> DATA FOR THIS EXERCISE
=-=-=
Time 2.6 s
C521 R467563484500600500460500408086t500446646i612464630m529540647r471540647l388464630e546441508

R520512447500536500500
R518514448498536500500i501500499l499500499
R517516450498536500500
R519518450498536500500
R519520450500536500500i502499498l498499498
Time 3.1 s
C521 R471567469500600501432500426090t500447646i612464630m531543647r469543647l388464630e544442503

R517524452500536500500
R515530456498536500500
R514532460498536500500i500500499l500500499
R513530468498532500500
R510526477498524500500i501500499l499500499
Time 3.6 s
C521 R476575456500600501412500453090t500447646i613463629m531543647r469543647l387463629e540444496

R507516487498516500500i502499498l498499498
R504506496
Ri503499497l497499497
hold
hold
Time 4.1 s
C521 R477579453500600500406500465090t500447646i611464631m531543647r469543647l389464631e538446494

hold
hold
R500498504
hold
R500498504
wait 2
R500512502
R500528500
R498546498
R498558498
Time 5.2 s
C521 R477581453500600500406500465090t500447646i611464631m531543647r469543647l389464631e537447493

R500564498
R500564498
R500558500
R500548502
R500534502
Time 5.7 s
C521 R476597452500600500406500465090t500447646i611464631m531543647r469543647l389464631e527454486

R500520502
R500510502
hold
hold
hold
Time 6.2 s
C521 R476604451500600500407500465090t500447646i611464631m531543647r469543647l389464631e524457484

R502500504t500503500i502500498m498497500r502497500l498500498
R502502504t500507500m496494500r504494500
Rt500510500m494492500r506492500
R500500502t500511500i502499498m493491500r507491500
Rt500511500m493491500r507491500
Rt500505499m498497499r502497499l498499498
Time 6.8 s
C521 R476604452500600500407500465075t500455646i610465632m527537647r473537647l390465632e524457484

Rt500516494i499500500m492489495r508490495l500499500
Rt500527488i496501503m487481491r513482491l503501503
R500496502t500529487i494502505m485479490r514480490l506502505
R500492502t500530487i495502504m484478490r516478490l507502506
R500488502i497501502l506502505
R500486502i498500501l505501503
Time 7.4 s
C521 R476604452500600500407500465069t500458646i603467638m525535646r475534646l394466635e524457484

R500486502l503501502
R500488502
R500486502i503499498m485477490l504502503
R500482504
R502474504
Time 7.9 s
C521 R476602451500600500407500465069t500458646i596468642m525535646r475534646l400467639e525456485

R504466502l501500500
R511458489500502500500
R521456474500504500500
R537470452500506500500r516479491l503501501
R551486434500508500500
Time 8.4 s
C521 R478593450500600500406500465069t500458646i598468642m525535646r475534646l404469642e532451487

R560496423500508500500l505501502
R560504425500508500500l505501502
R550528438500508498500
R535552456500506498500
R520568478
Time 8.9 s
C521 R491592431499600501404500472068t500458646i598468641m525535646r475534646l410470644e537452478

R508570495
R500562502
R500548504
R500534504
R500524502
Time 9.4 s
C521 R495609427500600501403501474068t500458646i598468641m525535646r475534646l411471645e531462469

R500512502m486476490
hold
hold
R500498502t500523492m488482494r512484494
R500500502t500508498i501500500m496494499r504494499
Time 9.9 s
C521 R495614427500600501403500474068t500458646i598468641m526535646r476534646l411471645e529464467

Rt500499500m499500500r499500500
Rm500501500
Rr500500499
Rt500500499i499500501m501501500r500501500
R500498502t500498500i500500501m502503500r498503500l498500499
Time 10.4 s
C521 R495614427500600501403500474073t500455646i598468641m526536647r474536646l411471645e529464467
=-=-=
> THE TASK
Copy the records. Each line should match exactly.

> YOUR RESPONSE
Time 2.6 s
C521 R467563484500600500460500408086t500446646i612464630m529540647r471540647l388464630e546441508

R520512447500536500500
R518514448498536500500i501500499l499500499
R517516450498536500500
R519518450498536500500
R519520450500536500500i502499498l498499498
Time 3.1 s
C521 R471567469500600501432500426090t500447646i612464630m531543647r469543647l388464630e544442503

R517524452500536500500
R515530456498536500500
R514532460498536500500i500500499l500500499
R513530468498532500500
R510526477498524500500i501500499l499500499
Time 3.6 s
C521 R476575456500600501412500453090t500447646i613463629m531543647r469543647l387463629e540444496

R507516487498516500500i502499498l498499498
R504506496
Ri503499497l497499497
hold
hold
Time 4.1 s
C521 R477579453500600500406500465090t500447646i611464631m531543647r469543647l389464631e538446494

hold
hold
R500498504
hold
R500498504
wait 2
R500512502
R500528500
R498546498
R498558498
Time 5.2 s
C521 R477581453500600500406500465090t500447646i611464631m531543647r469543647l389464631e537447493

R500564498
R500564498
R500558500
R500548502
R500534502
Time 5.7 s
C521 R476597452500600500406500465090t500447646i611464631m531543647r469543647l389464631e527454486

R500520502
R500510502
hold
hold
hold
Time 6.2 s
C521 R476604451500600500407500465090t500447646i611464631m531543647r469543647l389464631e524457484

R502500504t500503500i502500498m498497500r502497500l498500498
R502502504t500507500m496494500r504494500
Rt500510500m494492500r506492500
R500500502t500511500i502499498m493491500r507491500
Rt500511500m493491500r507491500
Rt500505499m498497499r502497499l498499498
Time 6.8 s
C521 R476604452500600500407500465075t500455646i610465632m527537647r473537647l390465632e524457484

Rt500516494i499500500m492489495r508490495l500499500
Rt500527488i496501503m487481491r513482491l503501503
R500496502t500529487i494502505m485479490r514480490l506502505
R500492502t500530487i495502504m484478490r516478490l507502506
R500488502i497501502l506502505
R500486502i498500501l505501503
Time 7.4 s
C521 R476604452500600500407500465069t500458646i603467638m525535646r475534646l394466635e524457484

R500486502l503501502
R500488502
R500486502i503499498m485477490l504502503
R500482504
R502474504
Time 7.9 s
C521 R476602451500600500407500465069t500458646i596468642m525535646r475534646l400467639e525456485

R504466502l501500500
R511458489500502500500
R521456474500504500500
R537470452500506500500r516479491l503501501
R551486434500508500500
Time 8.4 s
C521 R478593450500600500406500465069t500458646i598468642m525535646r475534646l404469642e532451487

R560496423500508500500l505501502
R560504425500508500500l505501502
R550528438500508498500
R535552456500506498500
R520568478
Time 8.9 s
C521 R491592431499600501404500472068t500458646i598468641m525535646r475534646l410470644e537452478

R508570495
R500562502
R500548504
R500534504
R500524502
Time 9.4 s
C521 R495609427500600501403501474068t500458646i598468641m525535646r475534646l411471645e531462469

R500512502m486476490
hold
hold
R500498502t500523492m488482494r512484494
R500500502t500508498i501500500m496494499r504494499
Time 9.9 s
C521 R495614427500600501403500474068t500458646i598468641m526535646r476534646l411471645e529464467

Rt500499500m499500500r499500500
Rm500501500
Rr500500499
Rt500500499i499500501m501501500r500501500
R500498502t500498500i500500501m502503500r498503500l498500499
Time 10.4 s
C521 R495614427500600501403500474073t500455646i598468641m526536647r474536646l411471645e529464467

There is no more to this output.